Modulation of intramolecular freedom for tuning fluorescence imaging and photooxidation of amyloid-β aggregates

Abstract

Alzheimer's disease (AD) is distinguished by amyloid-β (Aβ) deposition and plaque formation, prompting significant interest in fluorescence imaging and photooxidation of Aβ aggregates for diagnostic and intervention purposes.
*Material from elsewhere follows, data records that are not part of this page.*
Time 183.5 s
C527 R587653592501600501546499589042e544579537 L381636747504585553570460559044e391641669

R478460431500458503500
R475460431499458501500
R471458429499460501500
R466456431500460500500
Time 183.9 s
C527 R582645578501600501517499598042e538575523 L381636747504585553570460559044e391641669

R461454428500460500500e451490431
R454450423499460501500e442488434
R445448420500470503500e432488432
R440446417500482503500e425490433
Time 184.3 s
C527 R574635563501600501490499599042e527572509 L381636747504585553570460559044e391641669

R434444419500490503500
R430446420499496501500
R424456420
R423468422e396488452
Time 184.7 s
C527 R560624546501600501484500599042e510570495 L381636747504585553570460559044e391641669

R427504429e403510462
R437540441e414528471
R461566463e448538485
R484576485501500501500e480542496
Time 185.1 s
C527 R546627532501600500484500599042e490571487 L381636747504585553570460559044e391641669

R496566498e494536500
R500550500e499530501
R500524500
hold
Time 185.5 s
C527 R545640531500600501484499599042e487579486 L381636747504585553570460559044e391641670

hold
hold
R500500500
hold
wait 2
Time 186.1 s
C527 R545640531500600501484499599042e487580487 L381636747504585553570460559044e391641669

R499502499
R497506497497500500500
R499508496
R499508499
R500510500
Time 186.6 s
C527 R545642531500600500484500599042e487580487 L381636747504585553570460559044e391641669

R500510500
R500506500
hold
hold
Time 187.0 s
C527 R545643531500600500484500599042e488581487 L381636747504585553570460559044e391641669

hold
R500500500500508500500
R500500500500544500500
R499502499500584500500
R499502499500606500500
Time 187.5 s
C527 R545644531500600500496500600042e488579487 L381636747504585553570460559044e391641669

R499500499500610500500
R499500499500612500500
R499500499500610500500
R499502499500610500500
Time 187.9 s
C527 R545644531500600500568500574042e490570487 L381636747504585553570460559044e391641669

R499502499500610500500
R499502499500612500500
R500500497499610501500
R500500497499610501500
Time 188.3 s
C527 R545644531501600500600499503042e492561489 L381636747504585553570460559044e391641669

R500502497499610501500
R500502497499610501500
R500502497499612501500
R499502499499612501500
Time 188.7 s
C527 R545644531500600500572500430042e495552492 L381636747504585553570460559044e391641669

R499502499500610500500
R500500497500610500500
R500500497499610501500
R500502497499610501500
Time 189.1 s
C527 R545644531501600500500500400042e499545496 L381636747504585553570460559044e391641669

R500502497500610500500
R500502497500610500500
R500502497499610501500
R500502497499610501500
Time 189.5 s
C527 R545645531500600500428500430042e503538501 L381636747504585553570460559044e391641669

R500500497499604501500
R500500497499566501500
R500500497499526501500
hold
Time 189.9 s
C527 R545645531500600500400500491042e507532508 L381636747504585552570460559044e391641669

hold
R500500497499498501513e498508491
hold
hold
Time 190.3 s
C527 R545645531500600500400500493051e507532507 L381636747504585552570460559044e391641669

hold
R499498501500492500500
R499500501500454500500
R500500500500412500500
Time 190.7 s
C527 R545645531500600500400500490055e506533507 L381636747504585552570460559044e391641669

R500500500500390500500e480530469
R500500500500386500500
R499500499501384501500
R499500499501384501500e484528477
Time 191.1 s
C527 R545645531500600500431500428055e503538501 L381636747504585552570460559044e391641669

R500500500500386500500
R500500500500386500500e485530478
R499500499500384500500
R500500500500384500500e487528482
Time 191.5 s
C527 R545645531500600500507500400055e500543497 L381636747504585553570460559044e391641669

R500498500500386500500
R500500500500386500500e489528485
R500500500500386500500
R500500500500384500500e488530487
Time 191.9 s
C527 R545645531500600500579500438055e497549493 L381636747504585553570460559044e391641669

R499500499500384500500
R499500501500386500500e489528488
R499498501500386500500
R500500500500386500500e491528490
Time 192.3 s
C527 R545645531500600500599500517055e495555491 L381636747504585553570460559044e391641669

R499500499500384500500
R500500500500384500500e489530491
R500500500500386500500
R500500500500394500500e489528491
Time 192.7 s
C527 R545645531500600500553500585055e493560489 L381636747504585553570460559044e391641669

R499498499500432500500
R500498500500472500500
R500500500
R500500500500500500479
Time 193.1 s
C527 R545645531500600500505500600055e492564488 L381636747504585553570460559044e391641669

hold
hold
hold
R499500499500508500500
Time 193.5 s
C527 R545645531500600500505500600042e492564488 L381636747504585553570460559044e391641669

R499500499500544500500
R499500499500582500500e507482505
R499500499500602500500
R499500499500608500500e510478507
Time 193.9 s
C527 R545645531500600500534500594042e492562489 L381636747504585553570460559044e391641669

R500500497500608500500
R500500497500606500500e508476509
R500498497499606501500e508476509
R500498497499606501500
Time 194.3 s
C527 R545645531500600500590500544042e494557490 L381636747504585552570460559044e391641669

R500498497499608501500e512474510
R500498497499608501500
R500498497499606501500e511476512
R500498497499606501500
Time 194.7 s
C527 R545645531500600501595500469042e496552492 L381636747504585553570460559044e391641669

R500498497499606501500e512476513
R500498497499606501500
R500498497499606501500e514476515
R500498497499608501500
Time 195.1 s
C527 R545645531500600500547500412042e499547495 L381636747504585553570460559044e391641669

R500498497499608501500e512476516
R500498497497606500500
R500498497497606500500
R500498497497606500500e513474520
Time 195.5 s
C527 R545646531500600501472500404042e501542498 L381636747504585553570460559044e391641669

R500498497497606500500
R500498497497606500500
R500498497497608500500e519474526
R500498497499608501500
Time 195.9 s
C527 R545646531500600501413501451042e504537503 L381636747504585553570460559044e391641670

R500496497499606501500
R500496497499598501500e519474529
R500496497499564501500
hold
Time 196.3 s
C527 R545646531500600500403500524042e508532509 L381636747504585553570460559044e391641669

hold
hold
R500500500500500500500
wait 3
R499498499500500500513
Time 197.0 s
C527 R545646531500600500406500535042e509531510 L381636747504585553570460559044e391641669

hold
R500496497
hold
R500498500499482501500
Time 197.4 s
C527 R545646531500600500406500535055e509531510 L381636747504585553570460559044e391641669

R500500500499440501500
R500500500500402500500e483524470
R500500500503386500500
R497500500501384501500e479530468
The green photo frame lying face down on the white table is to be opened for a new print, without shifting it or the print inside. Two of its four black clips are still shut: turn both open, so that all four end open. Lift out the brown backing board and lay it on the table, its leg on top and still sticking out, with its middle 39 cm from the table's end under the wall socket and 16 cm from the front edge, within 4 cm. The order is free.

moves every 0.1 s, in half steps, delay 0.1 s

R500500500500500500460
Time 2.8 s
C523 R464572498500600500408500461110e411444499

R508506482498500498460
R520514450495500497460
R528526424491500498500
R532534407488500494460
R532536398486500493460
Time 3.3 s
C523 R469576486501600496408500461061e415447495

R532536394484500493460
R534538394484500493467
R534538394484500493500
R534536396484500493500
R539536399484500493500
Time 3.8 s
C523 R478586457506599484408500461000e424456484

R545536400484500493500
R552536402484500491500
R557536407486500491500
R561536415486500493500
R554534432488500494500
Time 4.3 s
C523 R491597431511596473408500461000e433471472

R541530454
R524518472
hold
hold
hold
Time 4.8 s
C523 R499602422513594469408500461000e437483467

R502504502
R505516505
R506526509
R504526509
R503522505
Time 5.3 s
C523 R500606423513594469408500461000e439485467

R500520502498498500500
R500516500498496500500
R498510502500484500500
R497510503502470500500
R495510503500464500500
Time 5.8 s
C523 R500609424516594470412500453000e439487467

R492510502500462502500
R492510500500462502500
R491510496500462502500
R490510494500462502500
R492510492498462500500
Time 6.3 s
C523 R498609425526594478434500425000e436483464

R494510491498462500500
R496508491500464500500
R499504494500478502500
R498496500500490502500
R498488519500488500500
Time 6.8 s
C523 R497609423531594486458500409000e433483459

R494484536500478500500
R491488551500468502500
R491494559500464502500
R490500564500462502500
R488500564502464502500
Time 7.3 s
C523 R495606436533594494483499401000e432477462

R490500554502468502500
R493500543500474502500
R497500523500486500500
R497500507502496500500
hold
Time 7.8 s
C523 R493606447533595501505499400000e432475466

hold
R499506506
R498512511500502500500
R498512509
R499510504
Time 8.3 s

However, the molecular engineering required to modulate fluorescence imaging and photooxidation of Aβ presents notable challenges. Here, we present the design of four small molecules (BTD-SZ, BTD-YD, BTD-TA-SZ, and BTD-TA-YD) aimed at investigating the influence of intramolecular freedom of movement on imaging and photooxidation. Notably, BTD-SZ exhibits exceptional fluorescence properties, offering promising potential for non-invasive detection of Aβ plaques in vivo. Furthermore, by converting dimethylamine into triphenylamine to restrict intramolecular freedom of movement in the aggregate state, we synthesized a photosensitizer denoted as BTD-TA-SZ. This compound demonstrates aggregation-induced photooxidation (AIP), effectively impeding Aβ aggregation under light irradiation in vivo. Thus, the modulation of intramolecular freedom of movement emerges as a pivotal molecular engineering strategy for developing photosensitizers for the diagnosis and intervention of AD, offering insights into innovative approaches for combating this debilitating condition.